Integration of PRISMS-Fatigue and Materials Commons

An important step towards ensuring the reproducibility and reusability of simulation data is taken here by linking PRISMS-Fatigue to Materials Common; such reproducibility and reusability has rarely been addressed in fatigue-related research and applications. The Materials Commons is a collaboration platform and information repository for the materials community33. The Materials Commons Python Application Programming Interfaces (MCAPI) wrapper is incorporated to link PRISMS-Fatigue to Materials Commons. Using MCAPI, the command line tool (CLI) reads in the input and output files and upload them at Materials Commons. The applications discussed in the Results and Discussion section are uploaded into Materials Common and published, which can be accessed using the link provided in the Data Availability section.

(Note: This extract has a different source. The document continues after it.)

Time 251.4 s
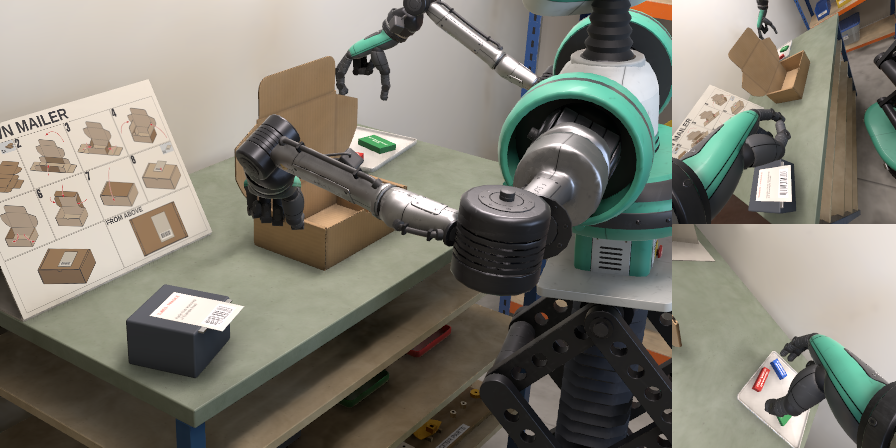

Materials Commons can also be used to establish a Community of Practice, which can share information for reuse, establish protocols, standards and best practices and, ultimately, curate information. This can include results of PRISMS-Fatigue simulations as well as experimental information for model calibration and validation. In order to expedite the rate at which materials are developed and implemented, the fatigue community is encouraged to transition to open-source simulations and software development as is already the case for other materials science software (DFT-FE, LAMMPS, etc.). The framework presented here will enable researchers to focus on critical microstructure-sensitive fatigue-related problems (e.g., assessing other FIPs, more complex microstructure heterogeneity, as is the case with additively manufactured microstructures).